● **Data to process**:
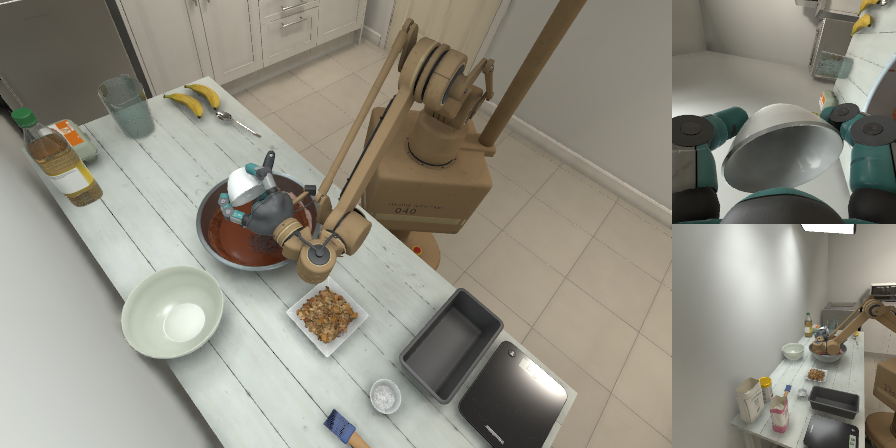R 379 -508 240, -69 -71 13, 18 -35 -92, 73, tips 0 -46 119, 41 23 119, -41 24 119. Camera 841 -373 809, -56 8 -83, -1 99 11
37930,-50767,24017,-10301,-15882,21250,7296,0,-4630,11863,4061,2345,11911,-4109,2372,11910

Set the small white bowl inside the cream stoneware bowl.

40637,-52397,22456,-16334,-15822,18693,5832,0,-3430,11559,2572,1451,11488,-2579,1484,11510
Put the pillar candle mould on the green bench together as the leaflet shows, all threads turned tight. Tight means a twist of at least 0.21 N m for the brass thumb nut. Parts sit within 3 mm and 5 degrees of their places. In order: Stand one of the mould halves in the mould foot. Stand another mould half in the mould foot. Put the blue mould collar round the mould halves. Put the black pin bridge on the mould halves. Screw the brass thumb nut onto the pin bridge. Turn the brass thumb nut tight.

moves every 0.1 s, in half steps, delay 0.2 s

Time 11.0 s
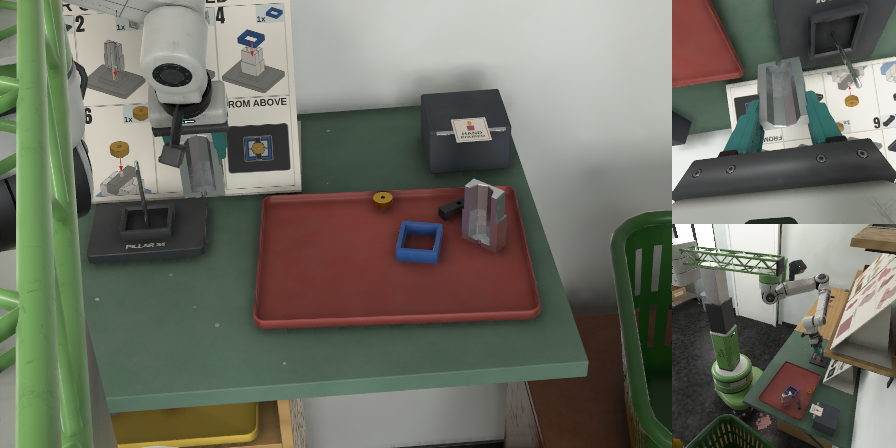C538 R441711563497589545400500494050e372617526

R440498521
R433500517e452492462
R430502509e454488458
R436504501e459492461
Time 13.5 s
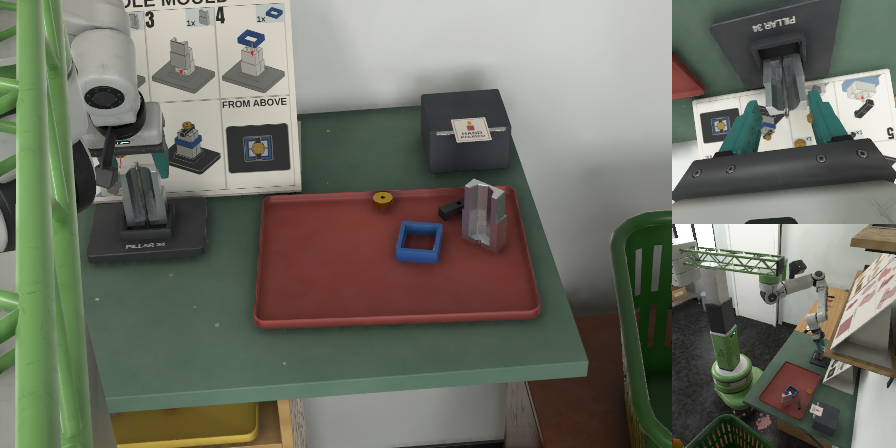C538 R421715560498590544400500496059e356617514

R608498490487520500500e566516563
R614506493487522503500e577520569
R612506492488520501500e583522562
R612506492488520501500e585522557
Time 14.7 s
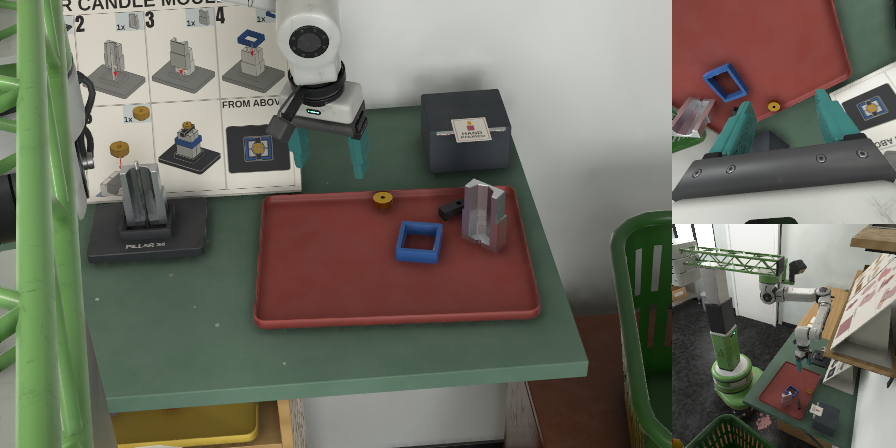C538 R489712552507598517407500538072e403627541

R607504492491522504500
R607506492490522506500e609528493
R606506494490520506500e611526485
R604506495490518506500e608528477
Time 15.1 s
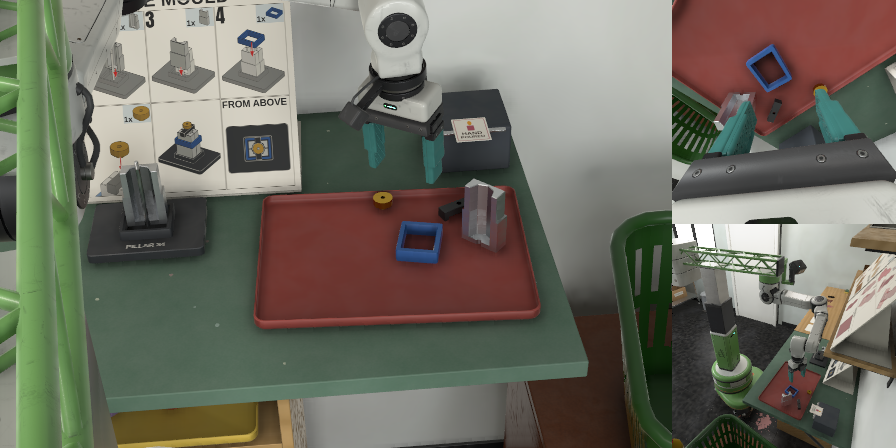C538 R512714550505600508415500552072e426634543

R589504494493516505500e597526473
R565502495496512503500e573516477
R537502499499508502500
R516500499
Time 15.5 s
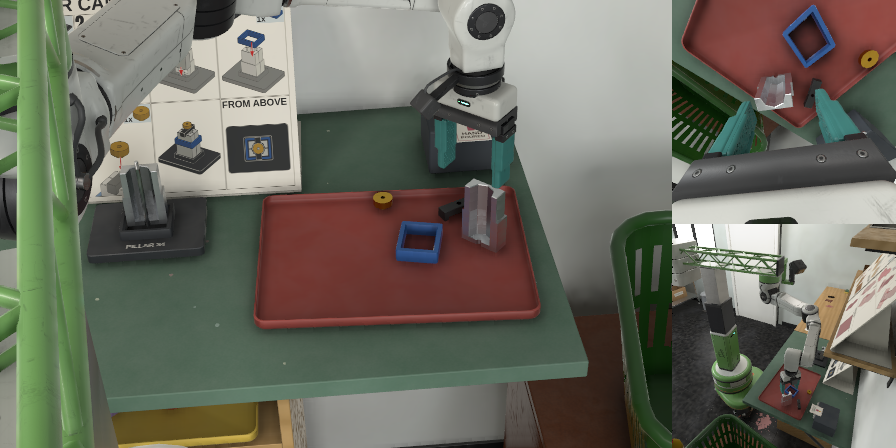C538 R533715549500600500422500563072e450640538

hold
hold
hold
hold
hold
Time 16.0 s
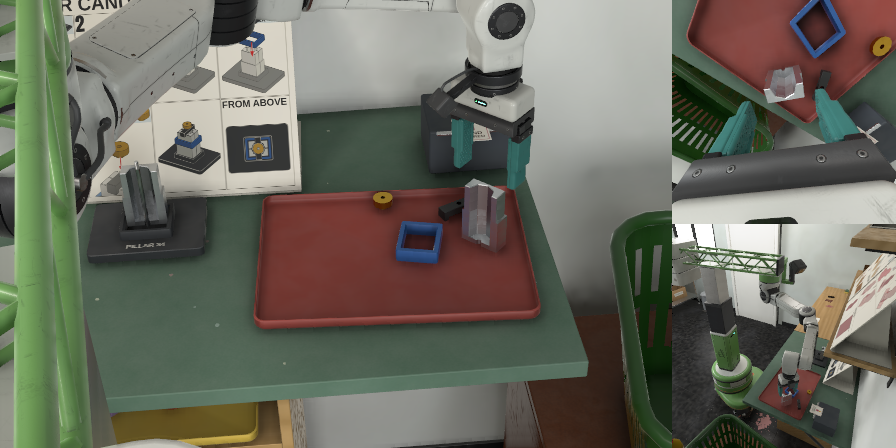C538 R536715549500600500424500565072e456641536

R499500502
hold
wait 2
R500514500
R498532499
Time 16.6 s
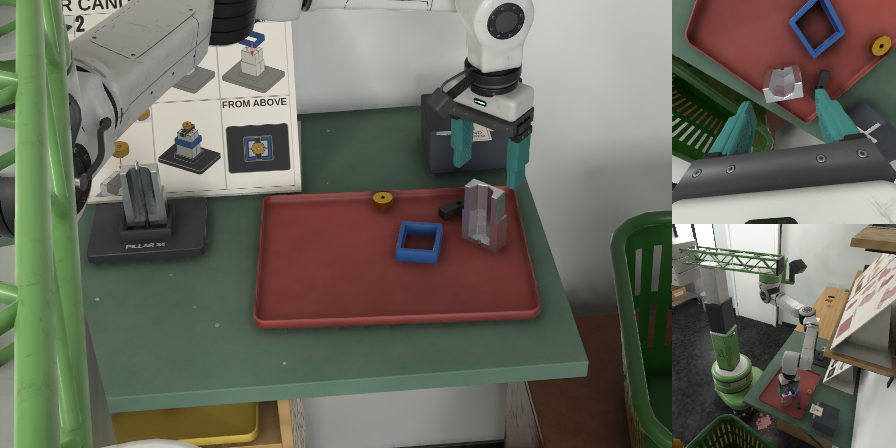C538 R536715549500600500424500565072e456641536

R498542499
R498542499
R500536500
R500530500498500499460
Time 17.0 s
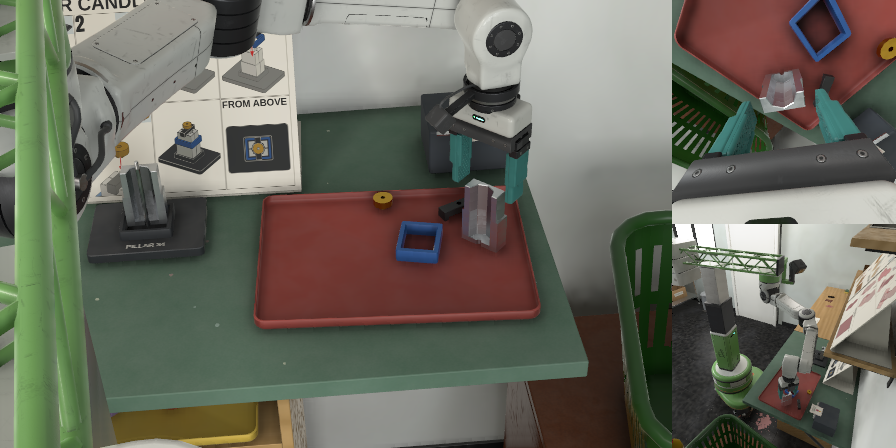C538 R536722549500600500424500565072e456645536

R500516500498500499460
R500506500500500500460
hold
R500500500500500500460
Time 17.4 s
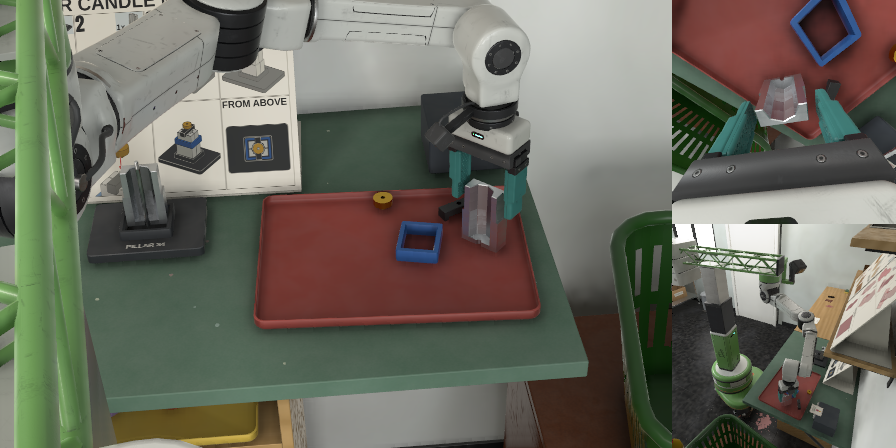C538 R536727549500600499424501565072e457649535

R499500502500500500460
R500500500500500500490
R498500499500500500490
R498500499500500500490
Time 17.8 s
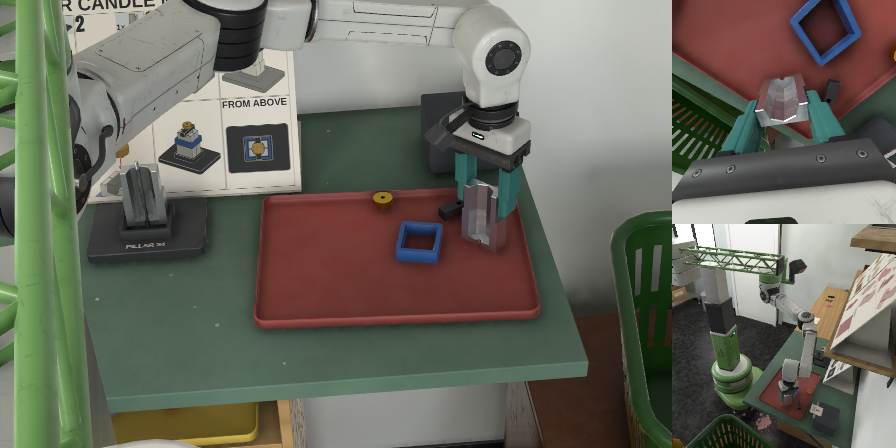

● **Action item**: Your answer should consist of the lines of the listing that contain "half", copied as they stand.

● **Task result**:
Put the pillar candle mould on the green bench together as the leaflet shows, all threads turned tight. Tight means a twist of at least 0.21 N m for the brass thumb nut. Parts sit within 3 mm and 5 degrees of their places. In order: Stand one of the mould halves in the mould foot. Stand another mould half in the mould foot. Put the blue mould collar round the mould halves. Put the black pin bridge on the mould halves. Screw the brass thumb nut onto the pin bridge. Turn the brass thumb nut tight.
moves every 0.1 s, in half steps, delay 0.2 s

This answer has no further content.